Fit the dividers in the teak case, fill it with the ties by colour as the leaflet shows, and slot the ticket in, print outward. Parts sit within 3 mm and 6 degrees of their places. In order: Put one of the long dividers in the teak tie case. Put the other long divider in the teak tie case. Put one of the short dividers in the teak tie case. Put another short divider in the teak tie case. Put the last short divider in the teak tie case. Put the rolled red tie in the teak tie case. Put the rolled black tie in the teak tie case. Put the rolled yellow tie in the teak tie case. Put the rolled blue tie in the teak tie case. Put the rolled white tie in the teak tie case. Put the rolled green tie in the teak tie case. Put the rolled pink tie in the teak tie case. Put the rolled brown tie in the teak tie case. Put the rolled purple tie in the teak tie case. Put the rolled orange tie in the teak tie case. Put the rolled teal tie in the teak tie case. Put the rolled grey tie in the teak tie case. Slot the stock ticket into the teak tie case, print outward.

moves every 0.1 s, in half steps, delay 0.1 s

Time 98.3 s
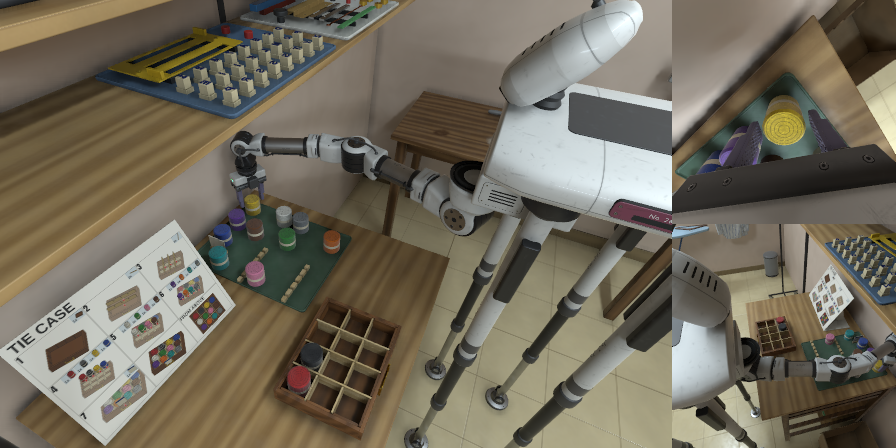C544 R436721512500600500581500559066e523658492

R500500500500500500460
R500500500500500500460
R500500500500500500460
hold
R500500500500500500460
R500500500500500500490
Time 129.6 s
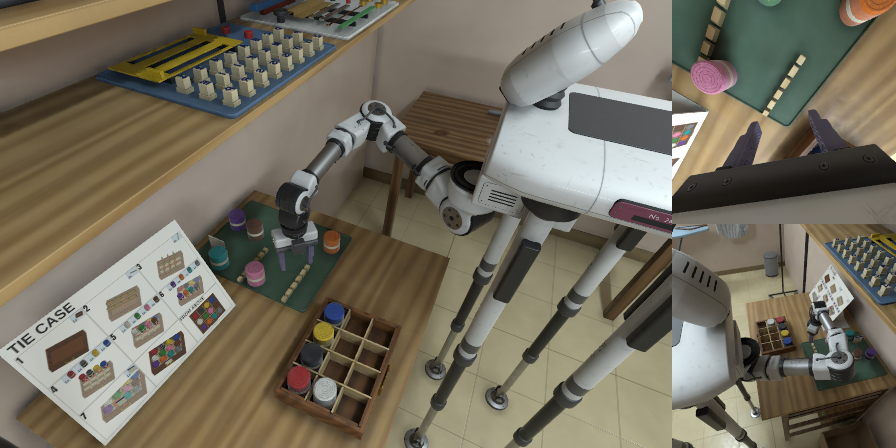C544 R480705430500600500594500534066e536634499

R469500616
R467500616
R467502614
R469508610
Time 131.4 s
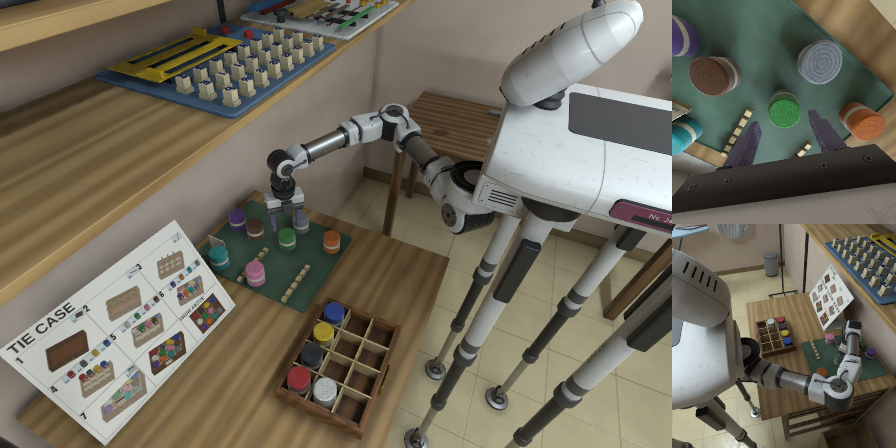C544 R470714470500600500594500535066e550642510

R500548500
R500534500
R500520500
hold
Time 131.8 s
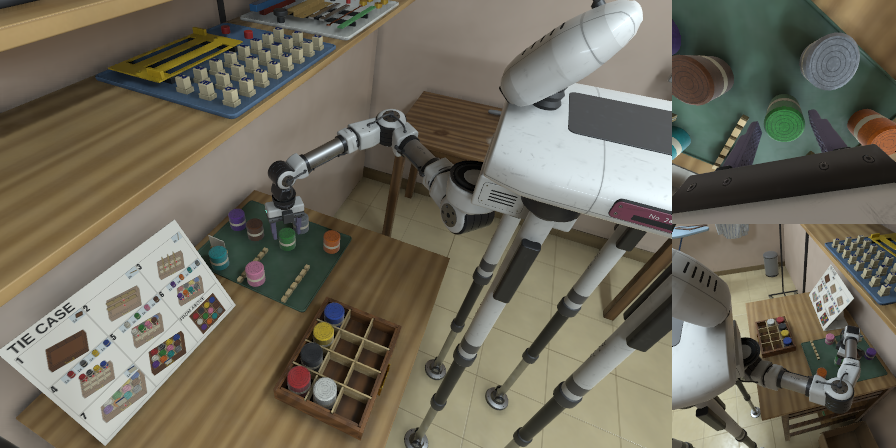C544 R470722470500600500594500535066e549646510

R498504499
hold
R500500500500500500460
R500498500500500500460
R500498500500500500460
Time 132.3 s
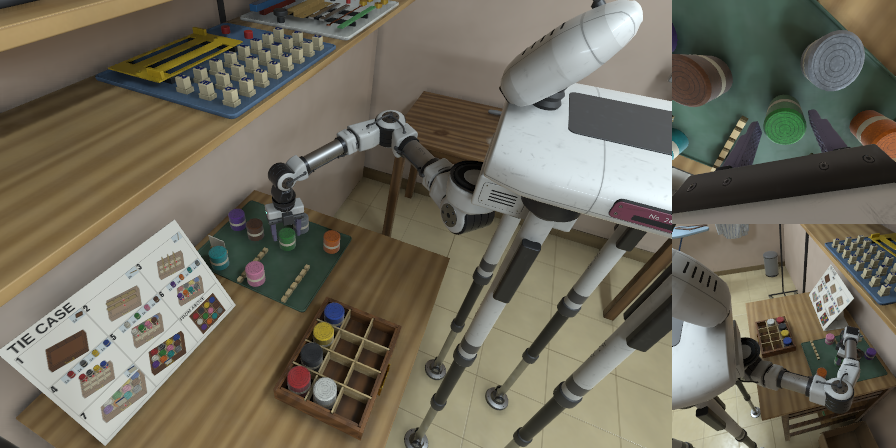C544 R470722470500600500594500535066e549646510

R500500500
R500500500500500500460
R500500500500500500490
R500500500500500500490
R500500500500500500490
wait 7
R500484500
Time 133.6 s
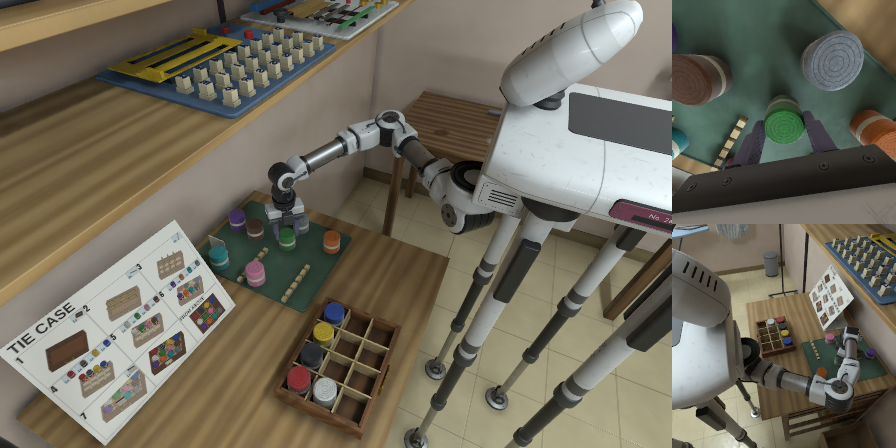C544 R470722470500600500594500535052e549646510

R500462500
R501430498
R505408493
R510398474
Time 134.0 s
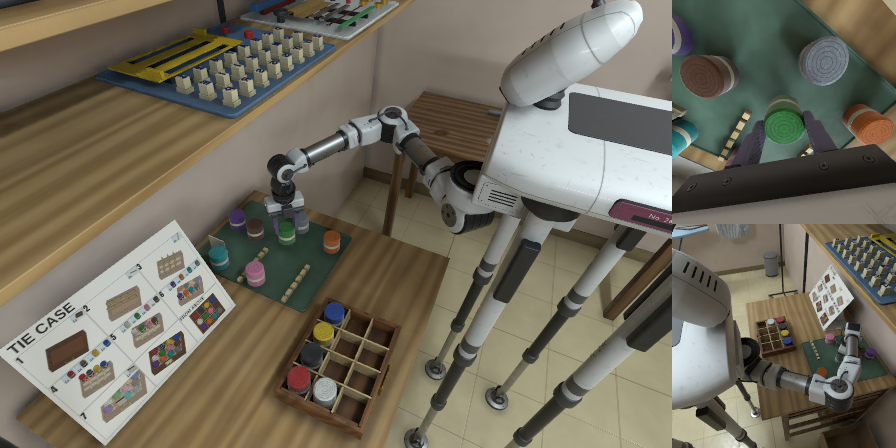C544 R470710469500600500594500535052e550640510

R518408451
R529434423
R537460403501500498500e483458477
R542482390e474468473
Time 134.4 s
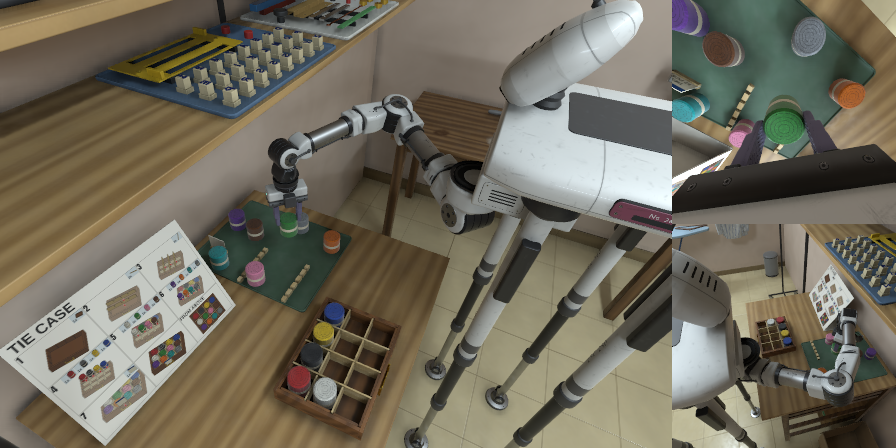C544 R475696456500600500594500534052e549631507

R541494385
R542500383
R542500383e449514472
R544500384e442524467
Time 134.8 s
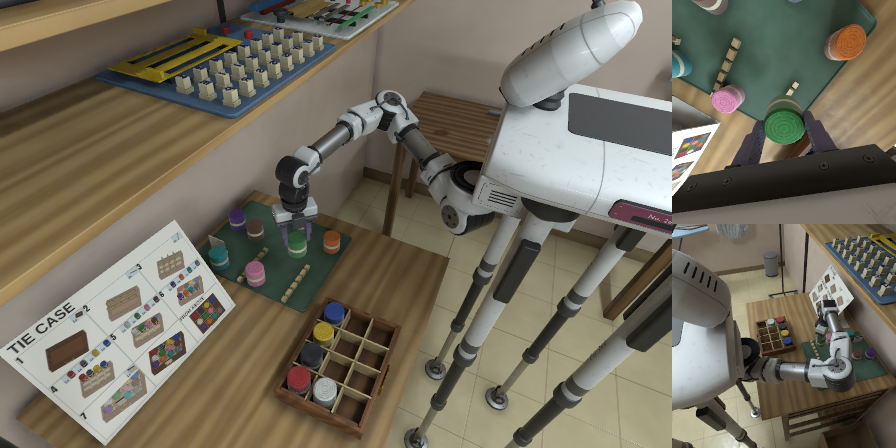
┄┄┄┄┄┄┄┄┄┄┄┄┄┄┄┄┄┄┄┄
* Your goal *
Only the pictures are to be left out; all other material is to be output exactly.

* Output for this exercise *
Fit the dividers in the teak case, fill it with the ties by colour as the leaflet shows, and slot the ticket in, print outward. Parts sit within 3 mm and 6 degrees of their places. In order: Put one of the long dividers in the teak tie case. Put the other long divider in the teak tie case. Put one of the short dividers in the teak tie case. Put another short divider in the teak tie case. Put the last short divider in the teak tie case. Put the rolled red tie in the teak tie case. Put the rolled black tie in the teak tie case. Put the rolled yellow tie in the teak tie case. Put the rolled blue tie in the teak tie case. Put the rolled white tie in the teak tie case. Put the rolled green tie in the teak tie case. Put the rolled pink tie in the teak tie case. Put the rolled brown tie in the teak tie case. Put the rolled purple tie in the teak tie case. Put the rolled orange tie in the teak tie case. Put the rolled teal tie in the teak tie case. Put the rolled grey tie in the teak tie case. Slot the stock ticket into the teak tie case, print outward.

moves every 0.1 s, in half steps, delay 0.1 s

Time 98.3 s
C544 R436721512500600500581500559066e523658492

R500500500500500500460
R500500500500500500460
R500500500500500500460
hold
R500500500500500500460
R500500500500500500490
Time 129.6 s
C544 R480705430500600500594500534066e536634499

R469500616
R467500616
R467502614
R469508610
Time 131.4 s
C544 R470714470500600500594500535066e550642510

R500548500
R500534500
R500520500
hold
Time 131.8 s
C544 R470722470500600500594500535066e549646510

R498504499
hold
R500500500500500500460
R500498500500500500460
R500498500500500500460
Time 132.3 s
C544 R470722470500600500594500535066e549646510

R500500500
R500500500500500500460
R500500500500500500490
R500500500500500500490
R500500500500500500490
wait 7
R500484500
Time 133.6 s
C544 R470722470500600500594500535052e549646510

R500462500
R501430498
R505408493
R510398474
Time 134.0 s
C544 R470710469500600500594500535052e550640510

R518408451
R529434423
R537460403501500498500e483458477
R542482390e474468473
Time 134.4 s
C544 R475696456500600500594500534052e549631507

R541494385
R542500383
R542500383e449514472
R544500384e442524467
Time 134.8 s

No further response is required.